The electropolishing system smoothens, polishes, deburrs, and cleans steel, stainless steel, copper alloys, and aluminum alloys in an electrolytic bath. The process selectively removes high points on metal surfaces, giving the surface a high luster.
How Electropolishing Chemicals Work
The metal part is immersed in a liquid media (electrolyte) and subjected to direct current. The metal part is made anodic (+) and a metal cathode (-), usually 316L stainless steel or copper, is used. The direct current then flows from the anode, which becomes polarized, allowing metal ions to diffuse through the film to the cathode, removing metal at a controlled rate. The amount of metal removed depends on the specific bath, temperature, current density, and the particular alloy being electropolished. Generally, on stainless steel, 0.0005 in. is removed in 1,500 amp-minutes per square foot. Current and time are two variables that can be controlled to reach the same surface finish. For example, 100 A/ft2 electropolished for 5 min is 500 amp-minutes; 200 A/ft2 for 21/2 min is 500 amp-minutes. Both pieces of metal would have about the same surface profile. Current densities of 90 to 800 A/ft2 are used in this process depending upon the part to be polished and other parameters. Electropolishing times vary from about 1-15 minutes.
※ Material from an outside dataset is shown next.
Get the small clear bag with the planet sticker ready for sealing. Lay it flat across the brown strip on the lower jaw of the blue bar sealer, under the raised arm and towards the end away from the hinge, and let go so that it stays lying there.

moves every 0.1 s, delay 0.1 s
Advantages of Electropolishing Chemicals
Conventional mechanical finishing systems tend to smear, bend, stress, and even fracture the crystalline metal surface to achieve smoothness or luster. Electropolishing offers the advantages of removing metal from the surface producing a unidirectional pattern that is both stress and occlusion-free, microscopically smooth, and often highly reflective. Additionally, improved corrosion resistance and passivity are achieved on many ferrous and nonferrous alloys. The process micro- and macro-polishes the metal part. Micro-polishing accounts for the brightness and macro-polishing accounts for the smoothness of the metal part.
Deburring is accomplished quickly because of the higher current density on the burr, and because oxygen shields the valleys, enabling the constant exposure of the tip of the burr. Because the metal part is bathed in oxygen, there is no hydrogen embrittlement to the part. In fact, electropolishing is like a stress-relieve anneal. It will remove hydrogen from the surface. This is important to parts placed under torque. Another benefit is that bacteria cannot successfully multiply on a surface devoid of hydrogen, therefore, electropolishing is ideal for medical, pharmaceutical, semiconductor, and food-processing equipment and parts. The combination of no directional lines due to mechanical finishing, plus a surface relatively devoid of hydrogen, results in a hygienically clean surface where no bacteria or dirt can multiply or accumulate.
Summary of Unique Qualities and Benefits of Electropolishing Chemicals
- Stress relief of surface
- Removes oxide
- Passivation of stainless steel, brass, and copper
- Superior corrosion resistance
- Hygienically clean surfaces
- Decarbonization of metals
- No hydrogen embrittlement
- No direction lines
- Low-resistance welding surface
- Reduces friction
- Both polishes and deburrs odd-shaped parts
- Radiuses or sharpens edges depending upon rack position
- Reduces annealing steps
Simplicity of the System
Practically speaking, three major process steps are necessary to electropolish most metal surfaces successfully:
1. Metal preparation and cleaning
2. Electropolish (electropolish drag-out rinse)
3. Post-treatment (rinse, 30% by volume of 42° Baumé nitric acid, rinse, deionized hot water rinse)
Equipment Required for Electropolishing
The electropolishing tank is generally constructed of 316L stainless steel, double welded inside and out. Stainless steel can withstand high temperatures, which are needed if too much water enters the electrolyte. Polypropylene usually 3/4 to 1-in. thick, is another tank choice. This tank can withstand temperatures of 180-190°F.
The direct current source is called a rectifier. The rectifier is generally matched to the size of the electropolish tank. If the tank is to be cooled by tap water through a plate coil, no more than 5.0 A/gal should be used, therefore, in a 500-gal tank, the capacity of the rectifier should not be more than 2,500 A. If 3,500 A are needed, then the tank size must be increased to compensate for the increased wattage going into the tank (amps volts = watts). Voltage is also determined by the number of amperes needed to electropolish the part. Generally, 600-3,000 A requires an 18-V DC output, and 3,500-10,000 requires a 24-V rectifier. Optimum running voltage is 9-13 V for stainless steel. Aluminum requires a 30-40 V rectifier. Aluminum is run by voltage rather than amperage.
Electropolish racks for most metals are made of copper spines and crosspieces, which have been pressed in a thin skin of titanium. Copper, phosphor-bronze, or titanium clips are used and can be bolted on with titanium nuts and bolts. Some racks are made of copper and copper spines and are coated with PVC. These racks are generally for electropolishing of aluminum, copper, brass, and bronze, although titanium can be used here instead. When building a rack, remember that 1 in 2 of copper carries 1,000 A.